What bothers me the most about the “conversation” scheduled for today is how stacked the deck is. Dr. Marshall Shepherd, AMS President, is a noted scientist. However, he is definitely strongly leaning toward the impacts of anthropogenic climate change. Jim Overland, Arctic researcher at the National Oceanic and Atmospheric Administration (NOAA), will likely espouse the political position of NOAA. Climate Central, which seems to be more independent, still receives a large part of its funding from government agencies, all of which sit in the human-caused climate change camp. Then we have two additional media representatives. One is from the green-based, GE-owned, Weather Channel and the other from the liberally-focused Washington Post. Still, Jason Samenow (Post) may prove to be the most balanced of the five.

Unfortunately, this panel of “experts” is far from the cadre of people (on both sides of the climate change issue) whom I would rate as “experts.”

Given the myriad of weather and climate experts that cover the entire scientific landscape, I would have thought that the White House could have, should have, been far more balanced in its approach to this non-climate event. Why am I surprised that the panel isn’t balanced?

John Flesher, in another AP article (Wed., Jan. 8, 2014), notes that the recent cold spell actually has many positives. These include killing large numbers of some insect larvae (e.g., emerald ash borer) that are devastating trees across the Upper Midwest; an increased ice cover across some of the Great Lakes, suggesting some relief from low lake levels during spring months; and in the Deep South, improved orange sweetness because the fruits won’t mature as quickly.

Skiing across places like Michigan and Minnesota has certainly received a fiscal shot in the arm; ice fishing and ice sailing across the Upper Midwest is clearly safer due to deeper lake ice; and snow removal services have made lots of money.

There are many negatives, as well. For example, some city snow removal budgets have taken a hit. Transportation has been significantly disrupted (with thousands of flight cancellations daily for almost a week) due to snow and cold. And schools across the Nation have suffered a spate of snow and cold cancellations.

For years, however, local snow removal budgets have enjoyed surpluses. Had city bureaucrats stockpiled money (as they stockpile salt and sand) they would have had funds available this year. Flight cancellations were not only linked to weather. They were linked to recent (2010) FAA rule changes that penalized airlines for tarmac and other delays and passenger inconvenience. This has forced airlines to be more proactive in cancelling flights in advance. In olden days, flights may have still have been completed. Now, they are cancelled. This self-fulfilling prophesy of linking impacts to supposed weather causation is seriously flawed.
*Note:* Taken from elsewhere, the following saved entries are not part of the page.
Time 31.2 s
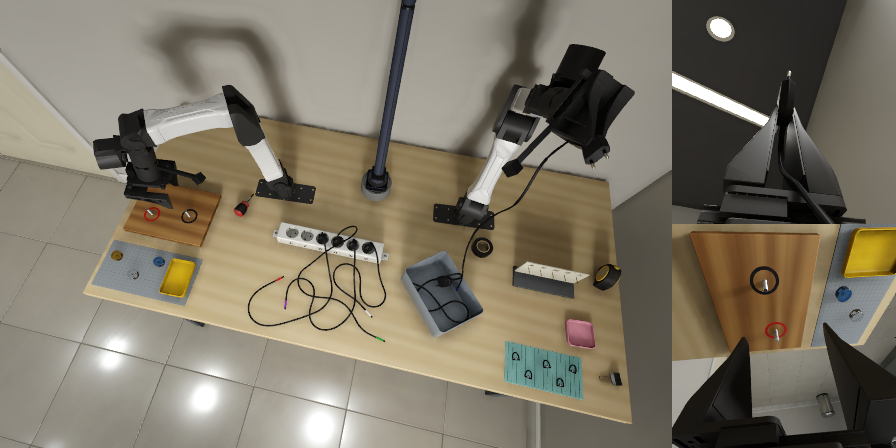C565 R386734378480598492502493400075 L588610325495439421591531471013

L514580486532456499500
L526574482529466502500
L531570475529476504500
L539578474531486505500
Finally, while some school districts (e.g., the entire state of Minnesota) were concerned about student safety (students standing at bus stops in minus 50 wind chill readings), other school districts were faced with buses and school buildings that had been idle for two weeks of holiday break. Starting buses in such cold weather could have caused damage to the engines. Some school heating systems may not have worked properly.

On the economic front, various experts talking on TV financial news shows noted that the overall impact to the U.S. economy was expected to be minimal. Fossil fuel supplies seemed to be adequate to handle the cold spell, without shortages developing. The Florida cold did not seem to be enough to damage produce.
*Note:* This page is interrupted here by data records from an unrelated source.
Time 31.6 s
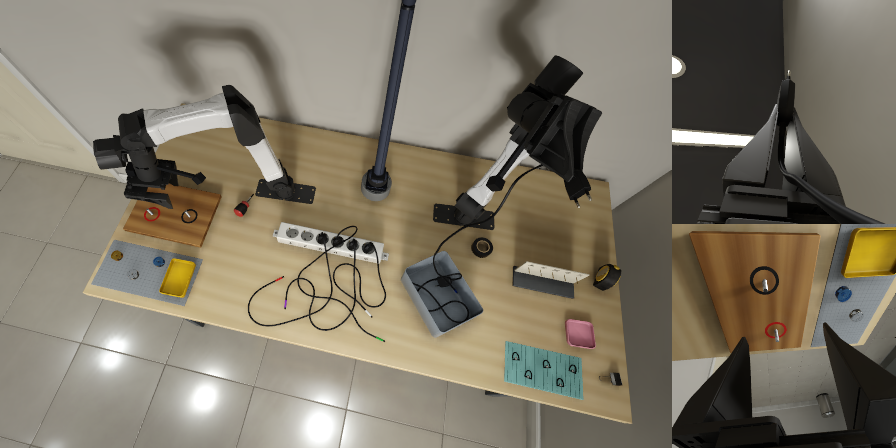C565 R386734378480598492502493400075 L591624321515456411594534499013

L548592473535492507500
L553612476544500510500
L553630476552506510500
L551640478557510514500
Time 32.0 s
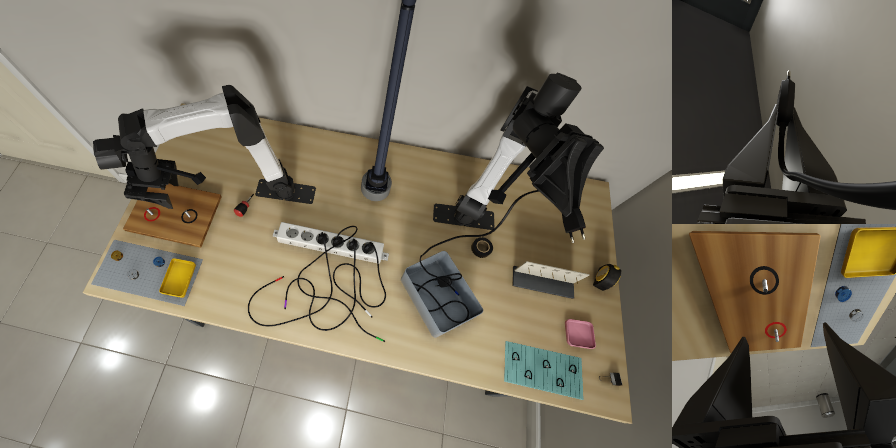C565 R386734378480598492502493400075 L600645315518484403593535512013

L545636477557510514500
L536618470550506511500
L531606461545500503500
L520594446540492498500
Finally, the beauty of the arctic outbreak, can’t be dismissed. Postings across Facebook, other social media and news web sites showed frozen river and lake waters, frozen waterfalls, ice-laden Great Lakes lighthouses and buildings, frosty bank thermometer signs, encased humans and much more. The patterns and images that nature brings forth sometimes require extreme measures.

My contribution to this collective of wintry images is this water vapor based satellite image from February 2007. It shouldn’t take much imagination to see that Old Man Winter (thanks to the arrangement of 5 cyclonic swirls comprising the “polar vortex”) is glaring at all of us mere mortals (Fig. 1). Keep this image at the ready so that when the next cold wave arrives, you’ll know who is really in charge (the forces of nature).